Your Community Builder
Bob and Grace Renshaw
I would like to start this week by fixing a mistake on my last article. The wages for Bob were $40.00 per month while he was working for General Sweeney, not $4.00 per month. Forty is small enough!
Bob wrote that a highlight of that year was when Mr. Sweeney asked him to ride along on a wild-horse roundup along with other area ranchers and cowboys. “Real excitement for a Honyocker who had been raised on an Oklahoma farm,” he stated.
September ended his time working for Mr. Sweeney. He then returned to his homestead. But what about his homestead house?
Bob’s brother Edwin had cut, trimmed, and drug logs from Devil’s Canyon in the Long Pines where he piled them. They made trips there, loading the logs and hauling them to the site Bob had chosen for his 16’x24’ house. Some of the logs were long (ridge logs) that made for hard work on the twenty-mile round trip. More necessary material Bob bought and hauled from the Rickard Lumber Sawmill east of Ekalaka in the Pine Hills, a forty mile round trip.
Where and how did he live while the house was being built? Well, Edwin and Anita had a large tent which they moved to Bob’s homestead.
To construct a log house around 1910, a lot of primitive tools were used. Bob prepared the logs for hewing on two opposite sides with an axe, making two flat sides. Bob described his other tools besides the axe as a “saw, hammer, nails, and a wooden square made of wood.” They used a flat pan of water for a level and a strong cord weighted with a heavy nut from a bolt as a plumb line.
Carpenters nowadays enjoy their two and four foot level and their 18 and 20 volt tools. Again, life now and the way buildings are constructed is a far cry from those early days.
Bob continued writing about his house construction: “The roof was made of ‘Winnie Edge boards’ with other boards covering the cracks, and thick sod on top for the roof. We daubed the cracks with mud, and moved in on Thanksgiving Day, November 24, 1910. It seamed like a castle after living in a noisy, flapping tent that leaked and had a dirt floor.”

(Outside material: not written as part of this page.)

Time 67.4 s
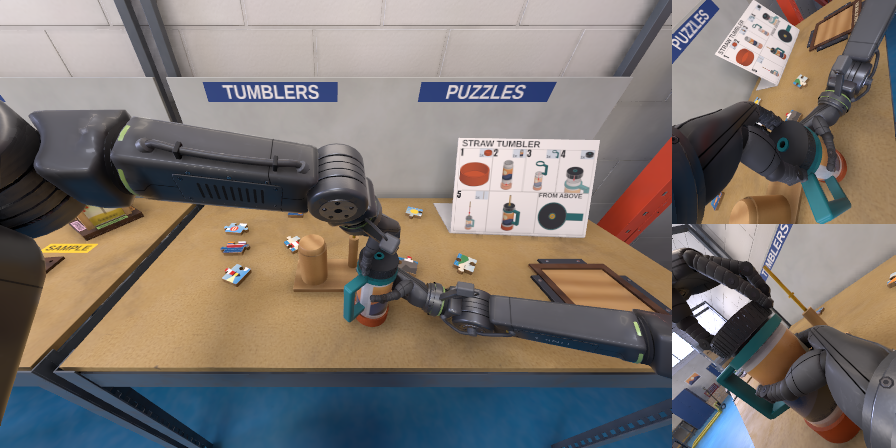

As I first read this, my thoughts turned to the several TV series on today where couples go look at houses to buy. The price range runs from $200,000 to $400,00, and sometimes even more. “It’s a little over our budget and we will also need to do some remodeling,” the couples often say. What different lifestyles.
As usual in Carter County, the drought continued during the year and there was no income for the homesteaders. Many of the homesteaders were bachelors like Bob, but a few families with children had settled nearby and they needed a school.
Then, as now, cooperation and “helping-one-another” was set in motion. All in the area took their teams and wagons to the Pine Hills south of Ekalaka and hauled logs to a selected site for a school house.
“Men with children furnished money to buy lumber, windows, and a low oblong wood-burning stove. All work was donated and the school was finished in January of 191,” Bob wrote. It was named Central School, because of its location to four other schools.
In 1920 a frame building replaced the little log school house. Around 1972 the school was moved to the Carter County Fairgrounds and later to Carter County Museum. To make sure all of this information was correct, I traveled to the museum grounds. It can be seen there. The sign reads, “Central School 1920-1947.” There is also a log house displayed there.
In Shifting Scenes Volume I, page 515, I found pictures of the Original Central School of 1911 with teacher Aneita Ackley and students. Below that picture was a group picture of Central School with students Morris Renshaw and Morine Renshaw. Morine Renshaw married Walter Anderson on June 17, 1937 in the home of Bob and Gracie Renshaw.
Please take my advice and go visit these two buildings sometime. The house is about the same size as the one Bob Renshaw built on his homestead near Rammy Creek.
On another note, Gwen Schultz at the museum confirmed with me that the sign for the school should read 1920-1963.